Submitted by Resident_Advance_116 t3_118adtd in tifu
I have clinical depression and even though I have medicines for it sometimes I just feel down and want to stop existing for a minute. My best friend died 2 years ago and my father died 3 years ago and I just feel alone since they were the most important people in my lives.
My bf (m27) has been with my for 4 years and we currently live together. Im finishing my studies in Economics and work half time. Today I was supposed to go to clases but I was really down, I have anxiety and I dont always feel understood by my bf because he doesnt know how does it feel and he is the type of person that works ALL day to feel productive and in some way gets mad if I am not putting by best effort on my classes or work. So instead of staying home and have him lecture me,since I already missed classes all last week, I decided to get in the car and park near home and just be by myself and think
Well as I was sleeping in the car my bf knock on my door since he was walking our dog (a corgi) and saw me. He just get pissed and leave. I tried to explain when I come back home but he just asked me space. I know he hates lies and I really think he will never trust me again. I just feel like I cant share all my burden with him and so I dont tell him, but with this I think I just lost the one person I have left
I really tried to explain and apologize and in the same way tell him that I sometimes dont feel confortable telling him that I just cant live sometimes. He is not talking to me, and now Im just in my closet feeling like shit and hoping that I can just disappear.
TL;DR TIFU by telling my bf I was going to school and instead I park near by and sleep. He saw me and know I think he will never trust me again
UPDATE:
Hi everyone, thank you for your comments and virtual hugs. It really help calm myself down and just breath and have the strength to deal with the situation. It really made me happy to see that people also deal with this type of situation and to read how different people deal with it.

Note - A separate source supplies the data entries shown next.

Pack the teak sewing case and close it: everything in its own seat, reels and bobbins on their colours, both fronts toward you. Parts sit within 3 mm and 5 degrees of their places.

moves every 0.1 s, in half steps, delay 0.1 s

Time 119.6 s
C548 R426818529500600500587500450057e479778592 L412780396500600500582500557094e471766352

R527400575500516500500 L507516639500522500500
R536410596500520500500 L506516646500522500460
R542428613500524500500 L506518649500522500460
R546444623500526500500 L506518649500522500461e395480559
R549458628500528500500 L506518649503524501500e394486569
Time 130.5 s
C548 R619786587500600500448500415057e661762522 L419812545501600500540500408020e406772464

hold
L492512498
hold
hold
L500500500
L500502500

A few hours after I posted my bf came to talk to me, as some people mention he really just needed time to think and try to understand. He really just dont know how to help me and he was scared that I was still this depressed since the last 4 months I was progressing really good. We talked and hug and he apologize if he made me feel like I couldnt talk to him or like I was alone. I apologize for lying and promise to just try to be more honest. We talk alot more but that was the gist of it.

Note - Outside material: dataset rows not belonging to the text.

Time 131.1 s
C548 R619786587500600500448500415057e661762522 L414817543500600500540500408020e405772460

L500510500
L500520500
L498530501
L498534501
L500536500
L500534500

I talked with my therapist and she will start seeing me more often again. Tomorrow my bf will come with me to school not to pressure me or to take me there but just to be there in the car with me and be my support to whatever I want to do, and if I want to sleep in the car he would sleep with me.
So everything is fine, I think my anxiety just made me spiral.
Again thanks everyone for your comments. I hope that all of you are doing fine.
indiana-floridian t1_j9fy895 wrote
Are you in therapy? If not, you need to. If you are, call your therapist.